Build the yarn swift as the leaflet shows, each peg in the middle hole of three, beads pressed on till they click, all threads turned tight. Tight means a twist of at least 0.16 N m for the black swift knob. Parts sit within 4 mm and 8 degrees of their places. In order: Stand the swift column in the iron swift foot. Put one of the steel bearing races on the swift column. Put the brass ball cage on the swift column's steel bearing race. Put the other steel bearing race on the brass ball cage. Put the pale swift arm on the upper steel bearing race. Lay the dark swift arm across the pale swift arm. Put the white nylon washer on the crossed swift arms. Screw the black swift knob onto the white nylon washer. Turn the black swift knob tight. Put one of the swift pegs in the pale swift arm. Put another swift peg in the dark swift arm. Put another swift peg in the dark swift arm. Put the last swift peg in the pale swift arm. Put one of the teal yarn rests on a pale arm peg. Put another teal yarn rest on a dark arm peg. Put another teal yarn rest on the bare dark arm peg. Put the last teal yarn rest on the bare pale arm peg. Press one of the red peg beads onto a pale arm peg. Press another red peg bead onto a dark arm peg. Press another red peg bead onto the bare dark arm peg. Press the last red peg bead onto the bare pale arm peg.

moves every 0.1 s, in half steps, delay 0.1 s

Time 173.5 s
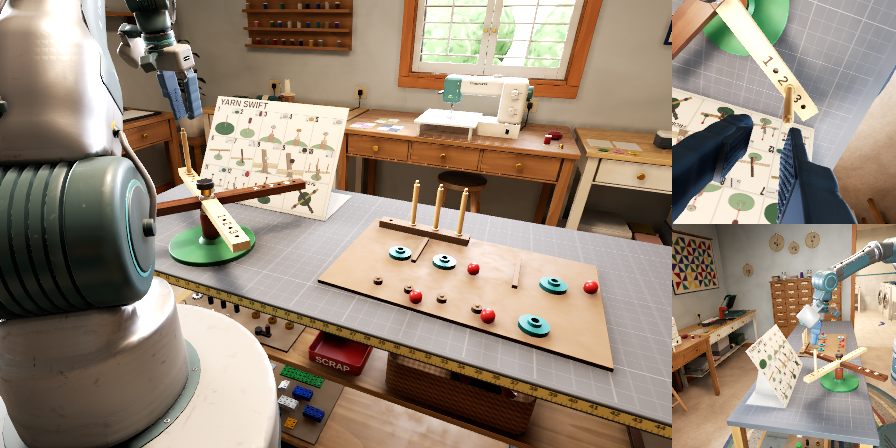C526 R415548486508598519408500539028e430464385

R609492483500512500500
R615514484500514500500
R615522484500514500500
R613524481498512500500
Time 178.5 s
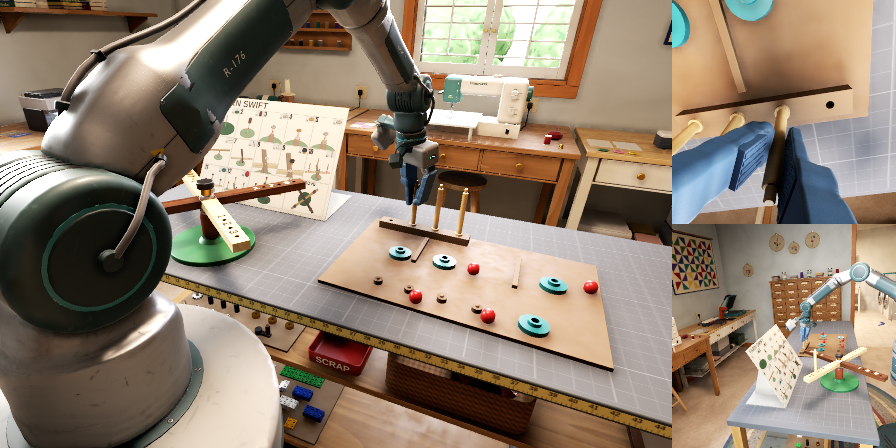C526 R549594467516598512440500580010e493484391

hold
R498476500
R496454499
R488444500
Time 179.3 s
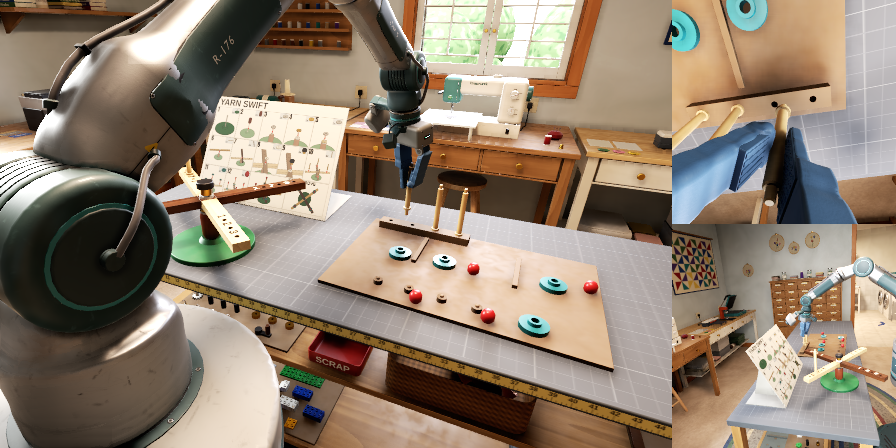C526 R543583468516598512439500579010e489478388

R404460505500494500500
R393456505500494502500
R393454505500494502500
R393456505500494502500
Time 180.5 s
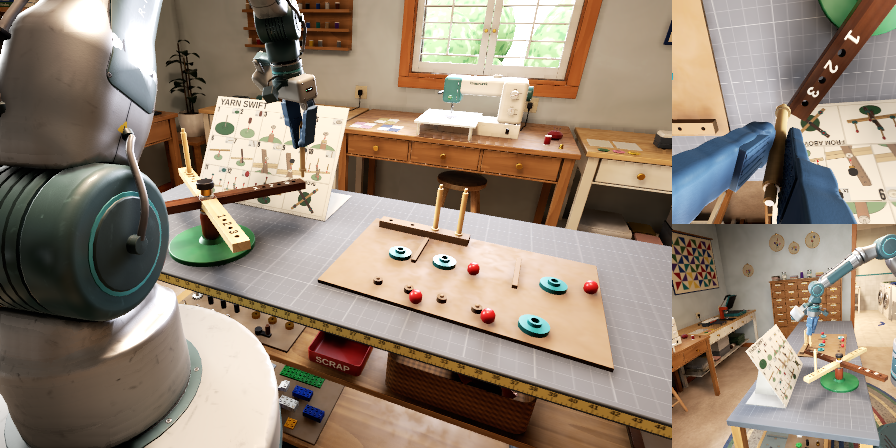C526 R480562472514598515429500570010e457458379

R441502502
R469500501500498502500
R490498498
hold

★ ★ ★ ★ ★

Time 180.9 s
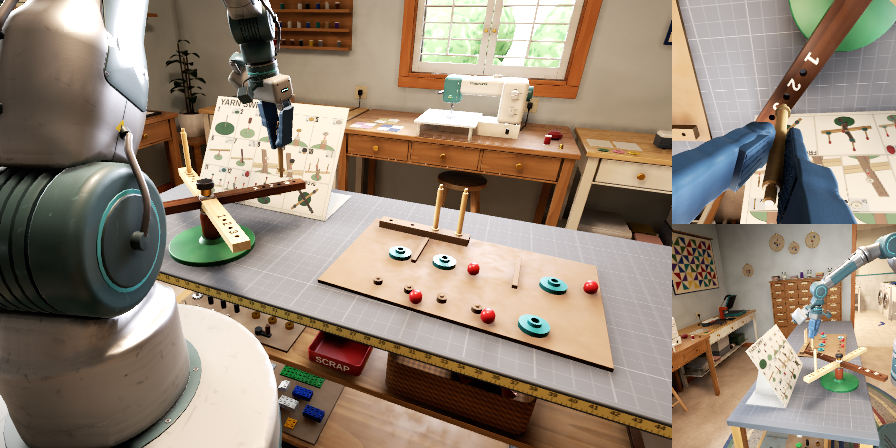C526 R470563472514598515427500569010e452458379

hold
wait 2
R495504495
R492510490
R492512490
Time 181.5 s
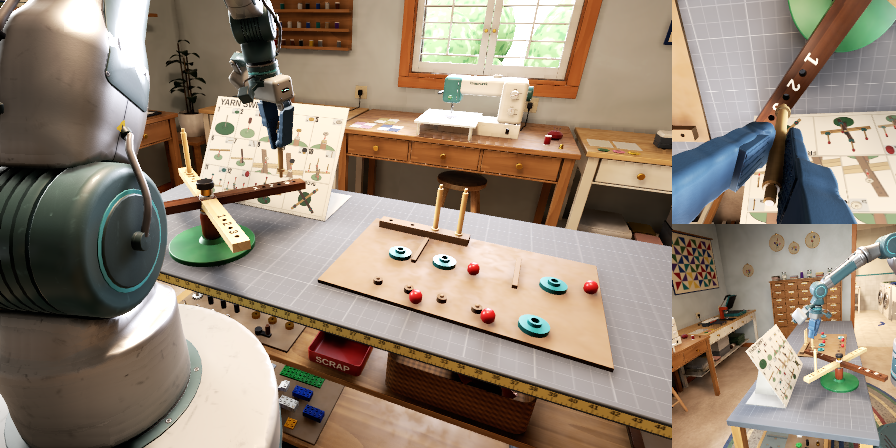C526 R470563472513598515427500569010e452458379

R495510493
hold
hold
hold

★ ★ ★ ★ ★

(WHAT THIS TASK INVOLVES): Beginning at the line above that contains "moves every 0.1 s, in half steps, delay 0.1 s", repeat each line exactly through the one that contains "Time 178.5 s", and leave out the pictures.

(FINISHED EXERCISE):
moves every 0.1 s, in half steps, delay 0.1 s

Time 173.5 s
C526 R415548486508598519408500539028e430464385

R609492483500512500500
R615514484500514500500
R615522484500514500500
R613524481498512500500
Time 178.5 s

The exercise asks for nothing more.